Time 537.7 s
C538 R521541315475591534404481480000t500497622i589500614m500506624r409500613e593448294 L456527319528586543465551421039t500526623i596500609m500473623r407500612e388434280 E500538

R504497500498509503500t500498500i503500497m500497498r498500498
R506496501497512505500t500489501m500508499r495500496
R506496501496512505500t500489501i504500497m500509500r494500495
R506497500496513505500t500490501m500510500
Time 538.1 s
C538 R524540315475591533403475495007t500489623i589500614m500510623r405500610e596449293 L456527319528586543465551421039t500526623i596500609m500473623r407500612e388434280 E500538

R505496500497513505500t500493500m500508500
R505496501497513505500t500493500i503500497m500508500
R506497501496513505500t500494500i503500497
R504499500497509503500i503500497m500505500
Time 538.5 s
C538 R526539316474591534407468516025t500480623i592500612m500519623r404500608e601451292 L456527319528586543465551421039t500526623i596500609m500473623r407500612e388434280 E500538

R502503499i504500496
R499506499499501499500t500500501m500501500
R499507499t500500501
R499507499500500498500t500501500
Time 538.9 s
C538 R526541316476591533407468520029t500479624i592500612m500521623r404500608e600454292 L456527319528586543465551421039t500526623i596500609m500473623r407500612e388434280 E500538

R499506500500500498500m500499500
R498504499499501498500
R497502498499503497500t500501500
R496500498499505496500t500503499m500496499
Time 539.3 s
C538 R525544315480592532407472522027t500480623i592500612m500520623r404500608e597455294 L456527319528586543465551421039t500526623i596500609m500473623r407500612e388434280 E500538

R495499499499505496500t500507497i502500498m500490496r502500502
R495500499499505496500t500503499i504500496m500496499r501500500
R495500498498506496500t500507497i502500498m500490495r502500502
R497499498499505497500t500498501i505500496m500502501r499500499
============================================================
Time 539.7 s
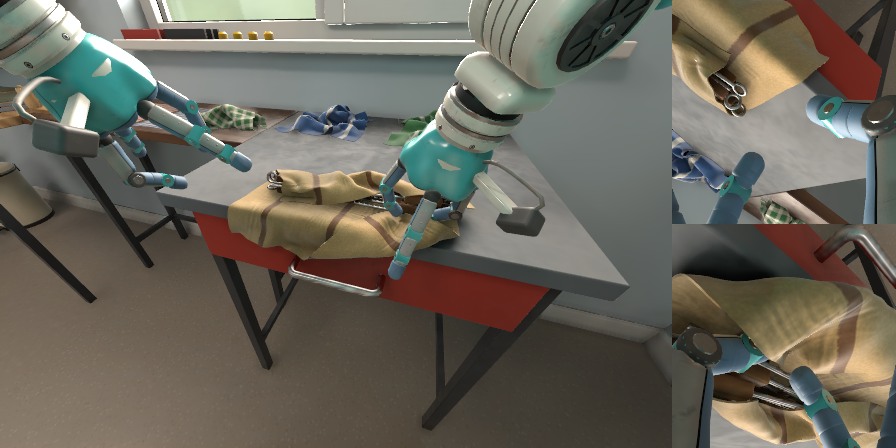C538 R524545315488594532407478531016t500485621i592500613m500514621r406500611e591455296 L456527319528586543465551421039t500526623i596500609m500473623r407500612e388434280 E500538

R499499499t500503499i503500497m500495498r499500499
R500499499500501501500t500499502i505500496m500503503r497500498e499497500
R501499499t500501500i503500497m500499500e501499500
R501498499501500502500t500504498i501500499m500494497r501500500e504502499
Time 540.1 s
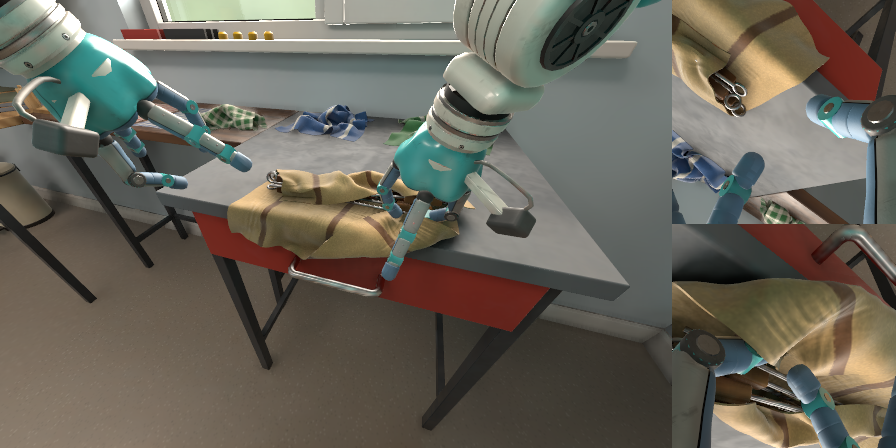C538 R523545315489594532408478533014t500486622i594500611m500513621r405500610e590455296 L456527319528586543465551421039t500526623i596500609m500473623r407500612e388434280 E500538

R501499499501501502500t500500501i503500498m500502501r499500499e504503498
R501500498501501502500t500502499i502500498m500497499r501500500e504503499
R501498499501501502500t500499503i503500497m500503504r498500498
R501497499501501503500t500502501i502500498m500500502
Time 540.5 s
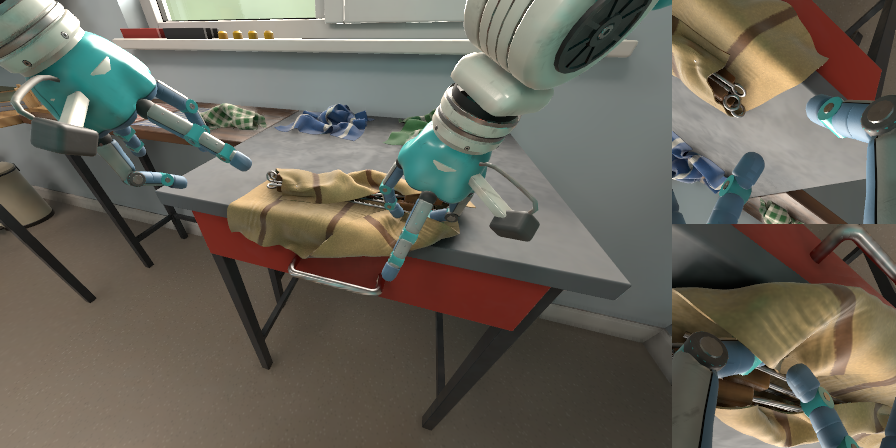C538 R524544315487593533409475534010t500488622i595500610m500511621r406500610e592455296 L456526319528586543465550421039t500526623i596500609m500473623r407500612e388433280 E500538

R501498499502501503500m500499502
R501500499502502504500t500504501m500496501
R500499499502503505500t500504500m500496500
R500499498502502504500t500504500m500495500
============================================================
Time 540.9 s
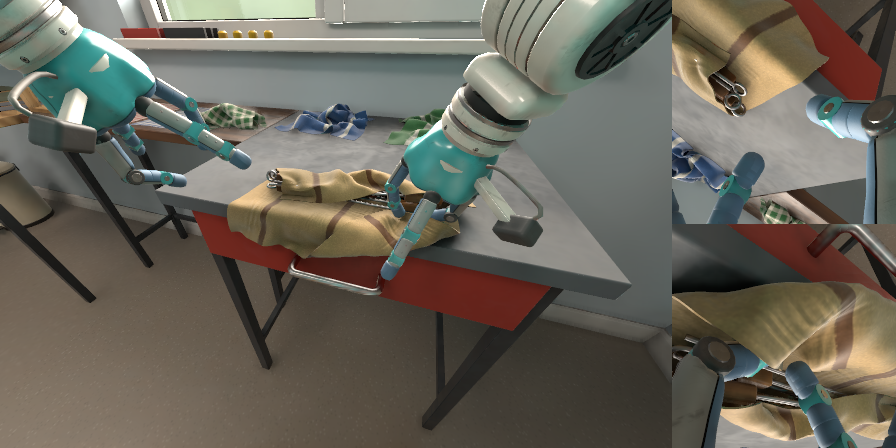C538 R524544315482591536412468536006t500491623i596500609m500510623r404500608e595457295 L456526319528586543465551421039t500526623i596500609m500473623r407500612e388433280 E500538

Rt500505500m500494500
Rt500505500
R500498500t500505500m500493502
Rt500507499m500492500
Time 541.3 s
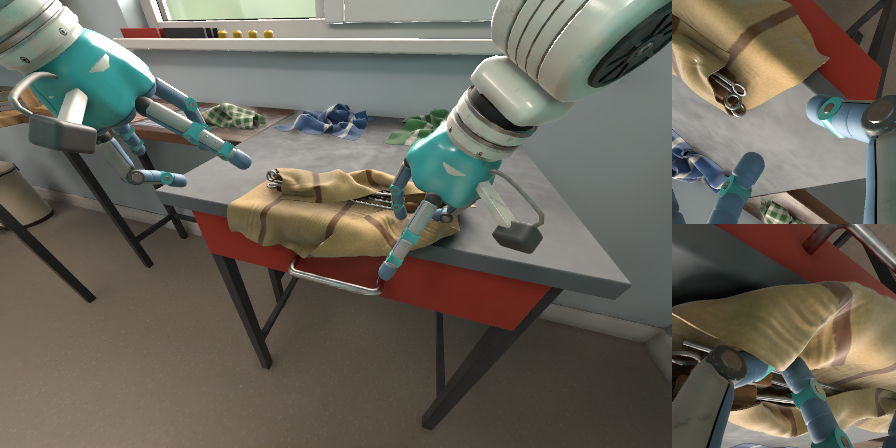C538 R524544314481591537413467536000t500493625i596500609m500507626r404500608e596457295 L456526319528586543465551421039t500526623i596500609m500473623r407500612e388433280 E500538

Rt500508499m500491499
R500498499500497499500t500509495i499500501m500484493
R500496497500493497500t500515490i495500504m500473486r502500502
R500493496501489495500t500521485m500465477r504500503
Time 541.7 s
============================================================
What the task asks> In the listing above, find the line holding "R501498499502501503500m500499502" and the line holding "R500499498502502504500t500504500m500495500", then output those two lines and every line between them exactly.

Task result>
R501498499502501503500m500499502
R501500499502502504500t500504501m500496501
R500499499502503505500t500504500m500496500
R500499498502502504500t500504500m500495500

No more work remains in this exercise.